REVIEW: So Dead – ‘A Wet Dream And A Pistol’
There’s something feral lurking in the shadows of Coimbra, and its name is So Dead. On their latest full-length ‘A Wet Dream and a Pistol’, the Portuguese trio take the raw ingredients of their early work, such as jagged edges, haunted synths, and feverish basslines, and push them deeper into the dark, crafting an album that feels like a midnight confession whispered over broken glass.
Sofia Leonor’s bass pulses with a sultry menace, her vocals moving between seduction and threat with a casual ease that leaves you spellbound. Miguel Padilha’s synth work flickers like a dying neon sign, casting everything in a cold, otherworldly glow. Meanwhile, Samuel Nejati’s drumming drives the songs forward, relentless and breathless throughout.
Where their debut LP ‘Play Me Like A Doll’ hinted at catharsis, ‘A Wet Dream and a Pistol’ fully embraces the spiral. It’s a record that bathes in its own noir universe, where desire and danger share the same cigarette. The title alone hints at a juxtaposition of intimacy and violence, and that tension vibrates through every track.
What sets So Dead apart is their fearless devotion to atmosphere. Each song unfolds like a Lynchian dream; murky, seductive, and just out of reach. There’s no attempt to sanitise or soften as they revel in discomfort, turning vulnerability into power and melancholy into momentum.
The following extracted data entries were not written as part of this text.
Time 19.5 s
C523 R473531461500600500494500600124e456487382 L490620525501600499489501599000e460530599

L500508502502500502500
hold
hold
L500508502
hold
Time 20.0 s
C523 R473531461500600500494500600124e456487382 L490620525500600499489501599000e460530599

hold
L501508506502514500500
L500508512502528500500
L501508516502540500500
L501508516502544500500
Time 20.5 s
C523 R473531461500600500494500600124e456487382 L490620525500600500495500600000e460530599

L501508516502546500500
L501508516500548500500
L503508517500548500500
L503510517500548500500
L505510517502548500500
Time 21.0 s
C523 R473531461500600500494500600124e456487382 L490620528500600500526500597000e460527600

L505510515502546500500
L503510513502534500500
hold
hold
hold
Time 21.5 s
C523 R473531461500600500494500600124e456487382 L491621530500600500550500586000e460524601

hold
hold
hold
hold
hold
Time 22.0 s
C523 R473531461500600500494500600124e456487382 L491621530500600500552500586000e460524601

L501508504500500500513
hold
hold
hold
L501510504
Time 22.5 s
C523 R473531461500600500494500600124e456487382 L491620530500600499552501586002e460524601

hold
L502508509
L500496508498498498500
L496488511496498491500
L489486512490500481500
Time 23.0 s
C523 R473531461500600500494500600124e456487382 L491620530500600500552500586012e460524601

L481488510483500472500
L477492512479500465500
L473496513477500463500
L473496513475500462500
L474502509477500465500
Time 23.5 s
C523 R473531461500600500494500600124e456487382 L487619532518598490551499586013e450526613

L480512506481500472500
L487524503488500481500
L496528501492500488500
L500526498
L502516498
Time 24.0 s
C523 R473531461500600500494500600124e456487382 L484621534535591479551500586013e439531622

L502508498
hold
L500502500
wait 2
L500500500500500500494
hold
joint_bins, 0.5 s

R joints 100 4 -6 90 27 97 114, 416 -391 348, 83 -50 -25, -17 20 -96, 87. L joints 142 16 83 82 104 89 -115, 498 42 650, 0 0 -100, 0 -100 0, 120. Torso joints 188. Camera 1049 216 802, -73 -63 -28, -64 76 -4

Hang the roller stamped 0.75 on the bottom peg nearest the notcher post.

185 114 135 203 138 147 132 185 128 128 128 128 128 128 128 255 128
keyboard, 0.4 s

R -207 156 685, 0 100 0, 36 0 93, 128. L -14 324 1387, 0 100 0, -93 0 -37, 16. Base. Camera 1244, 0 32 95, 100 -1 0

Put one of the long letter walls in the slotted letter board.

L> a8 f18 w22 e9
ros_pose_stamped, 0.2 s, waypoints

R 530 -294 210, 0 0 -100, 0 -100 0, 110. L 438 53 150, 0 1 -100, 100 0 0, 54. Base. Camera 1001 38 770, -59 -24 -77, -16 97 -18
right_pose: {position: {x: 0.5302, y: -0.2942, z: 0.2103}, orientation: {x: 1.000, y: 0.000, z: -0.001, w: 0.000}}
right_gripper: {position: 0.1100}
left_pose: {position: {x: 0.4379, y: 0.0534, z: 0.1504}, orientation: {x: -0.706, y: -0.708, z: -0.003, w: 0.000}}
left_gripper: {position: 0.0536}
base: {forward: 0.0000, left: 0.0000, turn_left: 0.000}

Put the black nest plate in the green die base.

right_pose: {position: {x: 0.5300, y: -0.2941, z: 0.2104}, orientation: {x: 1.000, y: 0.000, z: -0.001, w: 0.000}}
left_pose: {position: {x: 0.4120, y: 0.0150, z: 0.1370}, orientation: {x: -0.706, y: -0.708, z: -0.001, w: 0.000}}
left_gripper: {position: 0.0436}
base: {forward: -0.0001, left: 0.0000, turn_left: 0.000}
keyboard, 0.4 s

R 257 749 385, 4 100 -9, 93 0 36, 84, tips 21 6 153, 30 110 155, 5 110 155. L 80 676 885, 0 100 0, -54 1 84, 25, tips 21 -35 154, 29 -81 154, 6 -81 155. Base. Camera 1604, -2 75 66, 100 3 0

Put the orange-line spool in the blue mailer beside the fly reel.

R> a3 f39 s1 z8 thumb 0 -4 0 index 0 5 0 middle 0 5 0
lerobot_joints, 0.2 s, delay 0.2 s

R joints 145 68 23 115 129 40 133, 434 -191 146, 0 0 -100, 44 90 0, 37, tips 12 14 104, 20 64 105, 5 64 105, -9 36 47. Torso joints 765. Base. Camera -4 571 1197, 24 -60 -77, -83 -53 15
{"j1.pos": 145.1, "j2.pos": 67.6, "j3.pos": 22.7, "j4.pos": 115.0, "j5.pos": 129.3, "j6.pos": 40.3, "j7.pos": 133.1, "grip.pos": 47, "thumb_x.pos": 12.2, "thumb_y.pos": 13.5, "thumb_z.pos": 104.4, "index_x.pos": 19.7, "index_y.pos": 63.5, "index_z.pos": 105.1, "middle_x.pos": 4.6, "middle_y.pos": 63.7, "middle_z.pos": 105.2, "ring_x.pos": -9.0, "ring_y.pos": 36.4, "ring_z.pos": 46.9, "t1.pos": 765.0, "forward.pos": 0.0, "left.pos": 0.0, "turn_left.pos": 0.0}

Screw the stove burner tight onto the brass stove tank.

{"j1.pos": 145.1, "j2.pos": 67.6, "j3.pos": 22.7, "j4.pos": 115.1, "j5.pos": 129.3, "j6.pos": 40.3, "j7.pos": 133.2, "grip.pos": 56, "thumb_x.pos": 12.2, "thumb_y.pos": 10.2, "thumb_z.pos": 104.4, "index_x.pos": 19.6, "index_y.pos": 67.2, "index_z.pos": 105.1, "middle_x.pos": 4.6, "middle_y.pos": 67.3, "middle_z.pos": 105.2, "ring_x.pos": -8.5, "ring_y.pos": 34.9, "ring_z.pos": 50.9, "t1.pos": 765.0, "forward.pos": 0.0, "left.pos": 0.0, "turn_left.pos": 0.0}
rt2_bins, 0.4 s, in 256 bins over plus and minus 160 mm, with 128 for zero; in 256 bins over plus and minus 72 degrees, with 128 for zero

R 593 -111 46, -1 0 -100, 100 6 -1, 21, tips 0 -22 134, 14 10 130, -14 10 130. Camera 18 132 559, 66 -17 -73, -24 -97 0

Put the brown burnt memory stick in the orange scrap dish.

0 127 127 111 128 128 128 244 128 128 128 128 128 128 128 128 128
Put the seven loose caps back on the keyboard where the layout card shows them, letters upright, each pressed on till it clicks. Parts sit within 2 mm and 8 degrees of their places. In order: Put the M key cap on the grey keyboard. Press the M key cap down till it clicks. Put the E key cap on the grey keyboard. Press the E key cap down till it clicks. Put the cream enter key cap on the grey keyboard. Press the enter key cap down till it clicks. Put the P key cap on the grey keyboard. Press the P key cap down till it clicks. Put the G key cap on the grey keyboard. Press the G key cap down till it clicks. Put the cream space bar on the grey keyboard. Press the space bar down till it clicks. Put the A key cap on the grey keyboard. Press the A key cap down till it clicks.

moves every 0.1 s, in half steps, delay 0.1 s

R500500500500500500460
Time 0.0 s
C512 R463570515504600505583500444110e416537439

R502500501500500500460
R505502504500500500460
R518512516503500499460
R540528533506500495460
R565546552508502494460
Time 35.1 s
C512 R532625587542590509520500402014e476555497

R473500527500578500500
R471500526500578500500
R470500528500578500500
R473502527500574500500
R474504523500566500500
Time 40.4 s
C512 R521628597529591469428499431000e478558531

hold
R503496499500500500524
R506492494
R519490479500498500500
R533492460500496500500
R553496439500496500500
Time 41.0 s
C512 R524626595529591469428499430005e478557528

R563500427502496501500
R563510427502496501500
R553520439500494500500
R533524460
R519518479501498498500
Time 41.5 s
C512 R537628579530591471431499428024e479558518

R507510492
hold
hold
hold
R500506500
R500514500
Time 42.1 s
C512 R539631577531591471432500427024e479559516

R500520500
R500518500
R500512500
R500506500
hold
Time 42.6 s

It’s rare to find a band so early in their life willing to rip open their own seams and let the audience watch them bleed. But that’s precisely what makes ‘A Wet Dream and a Pistol’ so arresting. It’s an album that leaves you with a strange, intoxicating ache long after the last note fades.
With this release, So Dead prove they’re here to build entire worlds from the fog and fire of their imagination. And if you’re brave enough to step inside, you might never want to leave.